Of course. She’d been seeing bookshelves, but this was a truer projection of the future, just a little further distant than the one she’d projected herself. She remembered the sight of him at the air show, her vision of children falling safely into his arms. She squeezed his hand but said nothing, and he yawned: “I’ll take a nap. Then pick you up at eleven.”
“No, go to sleep. I’ll get a ride. Really. I’ll call and wake you if I don’t. I promise.”
“Okay.” He pulled the Chevy in through the rusted gates of the Owosso Sugar Company and tried to smile. “I can’t believe you’re helping out that overprivileged little s.o.b.”
She kissed him on the cheek. “He’s not that bad.”
“Are you kidding? ‘Shot at sunrise’?”
“Oh, you mean Dewey. No, he’s awful.” She pointed to a huge wall of crepe paper. “Look! They’ve got the birthplace up!”
“TUFT, STAPLE, FLUFF. TUFT, STAPLE, FLUFF. OH, FORGET IT. You’re hopeless.” Anne took the botched crepe-paper flower from Peter and put it on the pile she was making, six a minute, for one of the floats. “Just cut off foot-long strips. Did you ever hold a skein of yarn for your mother?”
“Mother doesn’t knit.”
They were sitting cross-legged beside one of the scenes that would be hoisted onto flatbed trucks Saturd
ay afternoon. The floats committee, headed by Gordon Graham, had hired a Detroit company to do the heavier construction, and a host of volunteers were putting floral pelts onto anything already hammered together. Anne twisted another four buds into bloom before Mrs. Bruce, her hands full of lists, came up to Peter.
“The ones in this column will turn down Oakwood, and these will go down Dewey. Both will wind up at the field.” Peter glanced at the rosters of cars and dignitaries, imagining these two divergent strands of the parade taking a couple of wrong turns and crashing back into each other like clusters of Keystone Kops.
“Very good, Mrs. Bruce. I’m sure you’ll keep them in line.” The poor thing; his compliments, like cups of coffee, were getting her through the week. When she’d gone, he turned back to Anne and asked, “Is that all you’re going to do?”

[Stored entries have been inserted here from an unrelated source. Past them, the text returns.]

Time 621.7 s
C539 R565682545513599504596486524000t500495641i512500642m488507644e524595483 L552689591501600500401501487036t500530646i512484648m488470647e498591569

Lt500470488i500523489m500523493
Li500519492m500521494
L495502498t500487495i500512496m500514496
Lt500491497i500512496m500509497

“You mean make flowers? Probably. We need a few Indians along with the chiefs.”
“As one of the chiefs, I’m pleased to tell you that I personally vetoed the ‘platform’ idea.’ The more intense partisans of the Dewey Club had wanted a giant rendering of the GOP platform, or at least its highlights, spelled out in crepe-paper rosettes and waiting for the candidate when he arrived at the reviewing stand.
“That was big of you,” said Anne. “Although there was no danger the actual platform would have collapsed from any substantial extra weight. It’s not like, well, this, for example.” She cleared her throat like a singer on prize day and started reciting the more ambitious pledges of the Democratic party. “Repeal Taft-Hartley. Increase minimum wage to seventy-five cents an hour. Increase social security payments 50 percent. Control prices—”
“Save it for Saturday night. There’ll be three ambulances and two First Aid stations along the route. You can blow hot air at me when there’s somebody around to dispense oxygen.”
“There’ll be no time to propagandize. After all, the program starts at 10:05. Not 10:06. Not 10:04. 10:05.”